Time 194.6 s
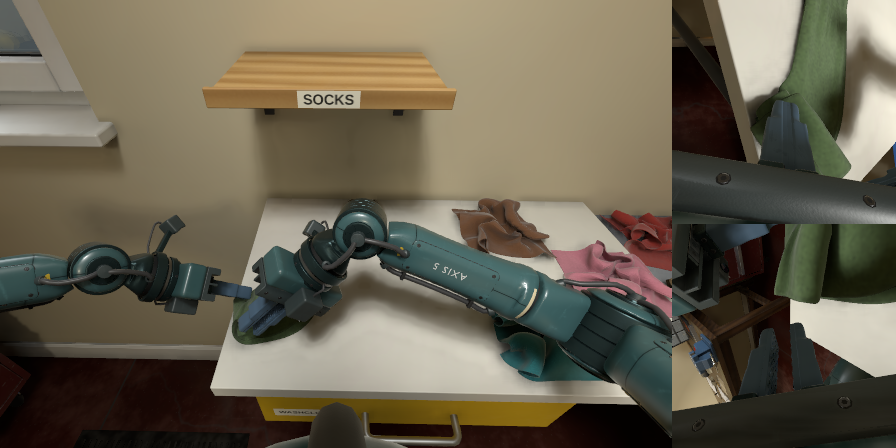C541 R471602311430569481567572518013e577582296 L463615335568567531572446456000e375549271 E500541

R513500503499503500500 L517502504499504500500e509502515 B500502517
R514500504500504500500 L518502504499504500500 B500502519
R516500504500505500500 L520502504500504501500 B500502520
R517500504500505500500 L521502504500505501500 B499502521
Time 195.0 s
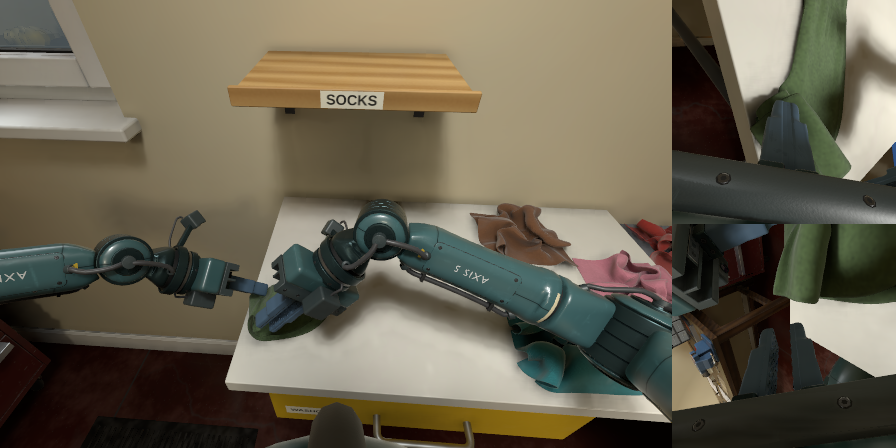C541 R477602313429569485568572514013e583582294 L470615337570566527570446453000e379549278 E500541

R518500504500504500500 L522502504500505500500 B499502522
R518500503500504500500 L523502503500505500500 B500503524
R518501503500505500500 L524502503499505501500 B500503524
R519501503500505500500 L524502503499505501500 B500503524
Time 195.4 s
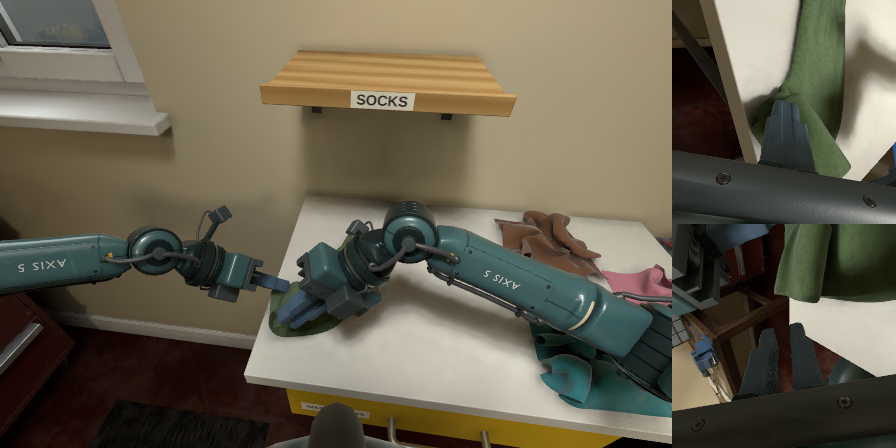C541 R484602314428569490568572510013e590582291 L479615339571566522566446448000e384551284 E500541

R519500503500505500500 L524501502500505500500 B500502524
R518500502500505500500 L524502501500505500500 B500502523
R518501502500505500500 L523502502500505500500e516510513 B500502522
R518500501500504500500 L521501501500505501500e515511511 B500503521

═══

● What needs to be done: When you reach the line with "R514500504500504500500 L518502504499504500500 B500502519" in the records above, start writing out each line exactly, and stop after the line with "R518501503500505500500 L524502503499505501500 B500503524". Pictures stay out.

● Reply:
R514500504500504500500 L518502504499504500500 B500502519
R516500504500505500500 L520502504500504501500 B500502520
R517500504500505500500 L521502504500505501500 B499502521
Time 195.0 s
C541 R477602313429569485568572514013e583582294 L470615337570566527570446453000e379549278 E500541

R518500504500504500500 L522502504500505500500 B499502522
R518500503500504500500 L523502503500505500500 B500503524
R518501503500505500500 L524502503499505501500 B500503524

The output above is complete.